WHEREFORE, the instant petition is partly GRANTED. The Decision of the Court of Appeals dated
September 2, 1997 is MODIFIED. As to Bener Brioso, Julito Brioso and Glicerio Brioso, Jr., the
Decision of the Regional Trial Court, Branch 29, Libmanan, Camarines Sur, is void for lack of
jurisdiction. As to Felicidad Brioso, Concepcion B. Nolasco, Marcos Nolasco, Salvador Brioso and
Ernesto Brioso, the Decision of the Regional Trial Court, Branch 29, Libmanan, Camarines Sur, is
valid.

SO ORDERED.

Footnotes
10

15
Memorandum for Petitioners, Ibid., p. 164.

This particular provision has already been amended by Section 16, Rule 3 of the 1997
16

Rules of Civil Procedure which reads:

"Death of party; duty of counsel. Whenever a party to a pending action dies, and
the claim is not thereby extinguished, it shall be the duty of his counsel to inform the
court within thirty (30) days after such death of the fact thereof, and to give the
name and address of his legal representative or representatives. Failure of counsel
to comply with this duty shall be a ground for disciplinary action.

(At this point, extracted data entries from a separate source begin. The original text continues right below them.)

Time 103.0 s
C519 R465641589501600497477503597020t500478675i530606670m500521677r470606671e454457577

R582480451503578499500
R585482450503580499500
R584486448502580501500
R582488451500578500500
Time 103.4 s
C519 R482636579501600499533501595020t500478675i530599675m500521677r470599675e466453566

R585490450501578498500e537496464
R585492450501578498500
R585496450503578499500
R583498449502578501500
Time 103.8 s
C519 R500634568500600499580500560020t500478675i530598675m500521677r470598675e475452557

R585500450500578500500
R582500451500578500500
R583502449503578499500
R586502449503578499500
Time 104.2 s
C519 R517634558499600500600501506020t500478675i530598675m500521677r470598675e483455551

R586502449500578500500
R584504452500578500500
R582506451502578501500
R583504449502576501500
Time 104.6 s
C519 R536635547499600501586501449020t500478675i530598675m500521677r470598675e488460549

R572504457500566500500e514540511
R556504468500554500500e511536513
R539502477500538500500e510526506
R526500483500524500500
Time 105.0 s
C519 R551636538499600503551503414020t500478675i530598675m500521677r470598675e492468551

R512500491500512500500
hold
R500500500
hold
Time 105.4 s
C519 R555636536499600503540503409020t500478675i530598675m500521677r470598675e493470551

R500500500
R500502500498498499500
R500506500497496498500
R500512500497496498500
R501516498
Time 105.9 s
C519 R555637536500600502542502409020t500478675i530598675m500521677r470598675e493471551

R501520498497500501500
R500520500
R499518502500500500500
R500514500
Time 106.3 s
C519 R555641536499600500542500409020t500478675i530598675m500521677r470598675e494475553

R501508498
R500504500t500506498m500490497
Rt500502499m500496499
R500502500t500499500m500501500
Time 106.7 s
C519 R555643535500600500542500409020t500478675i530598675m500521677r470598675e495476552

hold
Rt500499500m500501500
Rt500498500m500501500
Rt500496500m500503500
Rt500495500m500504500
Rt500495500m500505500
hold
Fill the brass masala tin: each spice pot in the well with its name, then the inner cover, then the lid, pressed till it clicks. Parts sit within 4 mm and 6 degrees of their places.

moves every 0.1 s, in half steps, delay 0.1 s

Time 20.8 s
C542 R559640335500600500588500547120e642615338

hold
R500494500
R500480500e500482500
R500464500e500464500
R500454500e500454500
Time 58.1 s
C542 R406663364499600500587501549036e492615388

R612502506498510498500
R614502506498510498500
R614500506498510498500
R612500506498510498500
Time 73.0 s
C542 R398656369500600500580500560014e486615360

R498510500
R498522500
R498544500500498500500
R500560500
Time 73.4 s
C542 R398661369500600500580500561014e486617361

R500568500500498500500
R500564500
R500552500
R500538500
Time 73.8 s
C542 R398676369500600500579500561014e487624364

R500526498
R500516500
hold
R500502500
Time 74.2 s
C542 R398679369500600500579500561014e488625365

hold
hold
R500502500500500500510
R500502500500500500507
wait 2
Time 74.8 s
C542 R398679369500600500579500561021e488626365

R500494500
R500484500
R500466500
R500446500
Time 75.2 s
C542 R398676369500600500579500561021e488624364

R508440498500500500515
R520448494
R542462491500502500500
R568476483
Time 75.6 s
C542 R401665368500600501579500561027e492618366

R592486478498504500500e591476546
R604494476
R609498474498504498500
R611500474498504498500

The heirs of the deceased may be allowed to be substituted for the deceased,
without requiring the appointment of an executor or administrator and the court may
appoint a guardian ad litem for the minor heirs.

The court shall forthwith order said legal representative or representatives to appear
and be substituted within a period of thirty (30) days from notice.

If no legal representative is named by the counsel for the deceased party, or if the
one so named shall fail to appear within the specified period, the court may order
the opposing party, within a specified time, to procure the appointment of an
executor or administrator for the estate of the deceased and the latter shall
immediately appear for and on behalf of the deceased. The court charges in
procuring such appointment, if defrayed by the opposing party, may be recovered as
costs."

17
Aguas v. Llemos, 5 SCRA 959 (1962).

18
Vda. de Dela Cruz v. Court of Appeals, 88 SCRA 695 (1979) citing Caseas v. Rosales,
19 SCRA 462 (1967), Caisip, et al. v. Hon. Cabangon & Pineda, 109 Phil. 150 (1960)
and Bonilla v. Barcena, 71 SCRA 491 (1976).

19
Vda. de Salazar v. Court of Appeals, 250 SCRA 305 (1995).

20
Ibid.

21
Ferreria, et al. v. Vda. de Gonzales, et al., 104 Phil. 143 (1958).

22
Ibid.

23
Supra, see note 19.

24
Riviera Filipina, Inc. v. Court of Appeals, G.R. No. 117355, April 5, 2002.

25
TSN, February 3, 1989, pp. 1-2.

26
Supra, see note 21.

27
Records of Civil Case No. L-006, p. 162.

28
Section 7, Rule 3 of the 1997 Rules of Civil Procedure.